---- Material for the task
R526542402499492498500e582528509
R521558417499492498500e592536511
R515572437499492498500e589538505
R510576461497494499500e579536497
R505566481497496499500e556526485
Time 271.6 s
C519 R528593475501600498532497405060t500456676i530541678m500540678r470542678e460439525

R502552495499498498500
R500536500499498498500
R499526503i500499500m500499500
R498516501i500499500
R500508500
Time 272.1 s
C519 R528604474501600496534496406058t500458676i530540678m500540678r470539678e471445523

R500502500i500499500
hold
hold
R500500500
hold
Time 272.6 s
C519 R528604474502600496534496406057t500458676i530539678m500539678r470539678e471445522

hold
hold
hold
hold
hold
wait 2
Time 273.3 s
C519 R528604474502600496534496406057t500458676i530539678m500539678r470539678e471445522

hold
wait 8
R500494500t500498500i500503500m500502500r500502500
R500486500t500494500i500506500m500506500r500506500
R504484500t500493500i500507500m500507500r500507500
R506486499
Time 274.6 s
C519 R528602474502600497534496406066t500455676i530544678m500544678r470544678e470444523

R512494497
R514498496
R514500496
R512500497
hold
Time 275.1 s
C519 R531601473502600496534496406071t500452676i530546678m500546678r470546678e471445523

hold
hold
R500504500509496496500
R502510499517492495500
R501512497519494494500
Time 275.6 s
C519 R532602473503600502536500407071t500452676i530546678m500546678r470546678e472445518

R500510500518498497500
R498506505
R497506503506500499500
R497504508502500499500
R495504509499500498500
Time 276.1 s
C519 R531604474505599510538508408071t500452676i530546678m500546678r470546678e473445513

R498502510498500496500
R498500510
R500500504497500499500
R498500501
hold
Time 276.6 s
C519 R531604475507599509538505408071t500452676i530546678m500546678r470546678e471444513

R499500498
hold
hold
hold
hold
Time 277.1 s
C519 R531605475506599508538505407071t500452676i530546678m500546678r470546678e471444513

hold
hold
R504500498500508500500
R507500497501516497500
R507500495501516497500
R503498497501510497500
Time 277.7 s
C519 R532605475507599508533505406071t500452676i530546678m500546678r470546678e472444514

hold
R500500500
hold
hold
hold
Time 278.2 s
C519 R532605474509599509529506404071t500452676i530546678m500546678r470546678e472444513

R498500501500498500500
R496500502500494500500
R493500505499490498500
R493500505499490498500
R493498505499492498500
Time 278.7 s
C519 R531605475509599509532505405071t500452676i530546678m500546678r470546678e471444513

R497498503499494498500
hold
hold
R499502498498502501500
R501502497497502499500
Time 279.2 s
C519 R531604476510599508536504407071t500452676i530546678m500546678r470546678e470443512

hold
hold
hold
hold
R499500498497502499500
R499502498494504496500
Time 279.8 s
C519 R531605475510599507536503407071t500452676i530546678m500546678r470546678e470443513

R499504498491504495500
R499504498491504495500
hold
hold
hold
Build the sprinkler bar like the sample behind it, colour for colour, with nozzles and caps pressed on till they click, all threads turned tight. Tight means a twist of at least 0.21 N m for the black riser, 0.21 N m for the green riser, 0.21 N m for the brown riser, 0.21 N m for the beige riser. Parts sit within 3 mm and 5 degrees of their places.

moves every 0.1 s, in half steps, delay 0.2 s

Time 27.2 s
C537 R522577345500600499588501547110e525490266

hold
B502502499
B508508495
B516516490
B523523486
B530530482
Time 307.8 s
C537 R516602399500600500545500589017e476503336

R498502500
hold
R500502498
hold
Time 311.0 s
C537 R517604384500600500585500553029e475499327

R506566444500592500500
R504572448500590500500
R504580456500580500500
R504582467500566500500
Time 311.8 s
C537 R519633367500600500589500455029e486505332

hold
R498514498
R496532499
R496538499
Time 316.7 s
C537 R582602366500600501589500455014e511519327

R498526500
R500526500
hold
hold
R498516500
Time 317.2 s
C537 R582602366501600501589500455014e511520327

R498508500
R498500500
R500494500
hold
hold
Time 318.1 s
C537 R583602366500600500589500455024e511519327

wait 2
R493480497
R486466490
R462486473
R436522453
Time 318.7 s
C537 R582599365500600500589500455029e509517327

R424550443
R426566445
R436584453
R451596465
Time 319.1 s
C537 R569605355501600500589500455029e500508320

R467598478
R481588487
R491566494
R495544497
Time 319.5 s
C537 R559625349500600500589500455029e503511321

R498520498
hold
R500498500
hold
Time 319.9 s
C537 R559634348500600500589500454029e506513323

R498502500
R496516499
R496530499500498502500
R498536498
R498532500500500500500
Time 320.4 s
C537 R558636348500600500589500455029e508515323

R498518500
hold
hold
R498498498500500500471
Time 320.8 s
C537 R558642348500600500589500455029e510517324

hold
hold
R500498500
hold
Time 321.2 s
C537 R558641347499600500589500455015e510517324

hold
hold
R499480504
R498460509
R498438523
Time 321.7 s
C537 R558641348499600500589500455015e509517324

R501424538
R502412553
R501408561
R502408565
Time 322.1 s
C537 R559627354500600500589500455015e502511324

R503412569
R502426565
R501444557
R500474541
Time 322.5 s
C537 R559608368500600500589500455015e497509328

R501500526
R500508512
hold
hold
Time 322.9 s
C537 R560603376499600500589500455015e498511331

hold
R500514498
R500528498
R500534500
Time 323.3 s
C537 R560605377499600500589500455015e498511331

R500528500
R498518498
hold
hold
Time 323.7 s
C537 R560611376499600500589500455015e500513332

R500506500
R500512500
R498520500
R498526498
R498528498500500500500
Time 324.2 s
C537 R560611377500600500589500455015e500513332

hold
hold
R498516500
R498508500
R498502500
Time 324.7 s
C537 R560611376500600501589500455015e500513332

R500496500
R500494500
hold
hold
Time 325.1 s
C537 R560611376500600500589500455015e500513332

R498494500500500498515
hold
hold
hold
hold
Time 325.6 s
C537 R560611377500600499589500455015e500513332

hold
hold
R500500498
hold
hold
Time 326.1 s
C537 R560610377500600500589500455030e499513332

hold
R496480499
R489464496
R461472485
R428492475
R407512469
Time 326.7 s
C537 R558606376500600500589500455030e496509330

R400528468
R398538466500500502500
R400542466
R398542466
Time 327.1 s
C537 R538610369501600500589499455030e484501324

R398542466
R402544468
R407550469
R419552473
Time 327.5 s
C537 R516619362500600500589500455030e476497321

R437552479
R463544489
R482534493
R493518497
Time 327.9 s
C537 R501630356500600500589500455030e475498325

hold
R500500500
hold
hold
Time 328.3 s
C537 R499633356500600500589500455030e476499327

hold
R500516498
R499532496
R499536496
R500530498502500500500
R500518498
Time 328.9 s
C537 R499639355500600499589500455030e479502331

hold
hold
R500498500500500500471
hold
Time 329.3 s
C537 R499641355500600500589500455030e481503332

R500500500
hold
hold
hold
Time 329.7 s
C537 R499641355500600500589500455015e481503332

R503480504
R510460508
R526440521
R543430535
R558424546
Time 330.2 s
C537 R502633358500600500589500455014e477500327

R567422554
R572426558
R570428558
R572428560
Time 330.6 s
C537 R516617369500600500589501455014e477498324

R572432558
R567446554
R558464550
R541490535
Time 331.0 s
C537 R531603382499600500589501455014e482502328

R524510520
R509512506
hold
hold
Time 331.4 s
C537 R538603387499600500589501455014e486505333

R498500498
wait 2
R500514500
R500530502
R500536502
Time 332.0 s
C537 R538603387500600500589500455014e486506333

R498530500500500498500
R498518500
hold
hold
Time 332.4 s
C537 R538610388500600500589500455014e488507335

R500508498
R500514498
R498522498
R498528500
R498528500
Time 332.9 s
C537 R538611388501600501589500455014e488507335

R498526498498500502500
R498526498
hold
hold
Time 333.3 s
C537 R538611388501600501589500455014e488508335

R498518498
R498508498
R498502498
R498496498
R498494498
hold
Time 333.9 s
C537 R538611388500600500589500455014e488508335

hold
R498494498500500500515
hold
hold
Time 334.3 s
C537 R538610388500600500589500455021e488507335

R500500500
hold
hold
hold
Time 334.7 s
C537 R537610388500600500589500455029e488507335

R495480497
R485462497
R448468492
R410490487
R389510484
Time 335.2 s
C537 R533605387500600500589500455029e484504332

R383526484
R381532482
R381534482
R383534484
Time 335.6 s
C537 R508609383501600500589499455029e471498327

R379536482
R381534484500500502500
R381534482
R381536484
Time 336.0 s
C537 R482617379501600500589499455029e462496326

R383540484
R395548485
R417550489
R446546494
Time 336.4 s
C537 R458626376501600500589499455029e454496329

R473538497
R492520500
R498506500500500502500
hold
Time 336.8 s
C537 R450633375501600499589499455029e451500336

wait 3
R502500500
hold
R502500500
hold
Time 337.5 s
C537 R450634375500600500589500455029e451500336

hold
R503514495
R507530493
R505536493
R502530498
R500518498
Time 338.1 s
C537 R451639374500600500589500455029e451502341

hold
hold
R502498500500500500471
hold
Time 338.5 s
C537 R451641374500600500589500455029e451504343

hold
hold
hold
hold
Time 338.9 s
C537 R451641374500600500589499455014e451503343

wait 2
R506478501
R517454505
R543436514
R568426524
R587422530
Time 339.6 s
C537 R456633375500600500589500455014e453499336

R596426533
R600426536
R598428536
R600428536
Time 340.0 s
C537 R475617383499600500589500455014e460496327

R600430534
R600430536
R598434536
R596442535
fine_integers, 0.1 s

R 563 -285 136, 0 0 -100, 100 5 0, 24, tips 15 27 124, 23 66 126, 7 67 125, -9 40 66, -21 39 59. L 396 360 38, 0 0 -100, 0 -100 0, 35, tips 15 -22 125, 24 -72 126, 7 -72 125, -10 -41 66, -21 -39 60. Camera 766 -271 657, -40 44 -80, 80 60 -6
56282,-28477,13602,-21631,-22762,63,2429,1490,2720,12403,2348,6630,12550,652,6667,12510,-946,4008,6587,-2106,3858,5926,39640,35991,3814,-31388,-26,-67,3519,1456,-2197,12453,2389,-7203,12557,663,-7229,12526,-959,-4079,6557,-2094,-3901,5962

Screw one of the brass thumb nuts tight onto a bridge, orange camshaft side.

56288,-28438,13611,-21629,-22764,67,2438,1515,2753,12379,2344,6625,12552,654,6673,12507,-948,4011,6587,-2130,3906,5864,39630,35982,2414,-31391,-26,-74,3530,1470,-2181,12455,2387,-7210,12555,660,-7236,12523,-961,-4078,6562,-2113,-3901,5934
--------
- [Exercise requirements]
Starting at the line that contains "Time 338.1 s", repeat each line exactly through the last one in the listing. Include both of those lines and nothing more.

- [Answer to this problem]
Time 338.1 s
C537 R451639374500600500589500455029e451502341

hold
hold
R502498500500500500471
hold
Time 338.5 s
C537 R451641374500600500589500455029e451504343

hold
hold
hold
hold
Time 338.9 s
C537 R451641374500600500589499455014e451503343

wait 2
R506478501
R517454505
R543436514
R568426524
R587422530
Time 339.6 s
C537 R456633375500600500589500455014e453499336

R596426533
R600426536
R598428536
R600428536
Time 340.0 s
C537 R475617383499600500589500455014e460496327

R600430534
R600430536
R598434536
R596442535
fine_integers, 0.1 s

R 563 -285 136, 0 0 -100, 100 5 0, 24, tips 15 27 124, 23 66 126, 7 67 125, -9 40 66, -21 39 59. L 396 360 38, 0 0 -100, 0 -100 0, 35, tips 15 -22 125, 24 -72 126, 7 -72 125, -10 -41 66, -21 -39 60. Camera 766 -271 657, -40 44 -80, 80 60 -6
56282,-28477,13602,-21631,-22762,63,2429,1490,2720,12403,2348,6630,12550,652,6667,12510,-946,4008,6587,-2106,3858,5926,39640,35991,3814,-31388,-26,-67,3519,1456,-2197,12453,2389,-7203,12557,663,-7229,12526,-959,-4079,6557,-2094,-3901,5962

Screw one of the brass thumb nuts tight onto a bridge, orange camshaft side.

56288,-28438,13611,-21629,-22764,67,2438,1515,2753,12379,2344,6625,12552,654,6673,12507,-948,4011,6587,-2130,3906,5864,39630,35982,2414,-31391,-26,-74,3530,1470,-2181,12455,2387,-7210,12555,660,-7236,12523,-961,-4078,6562,-2113,-3901,5934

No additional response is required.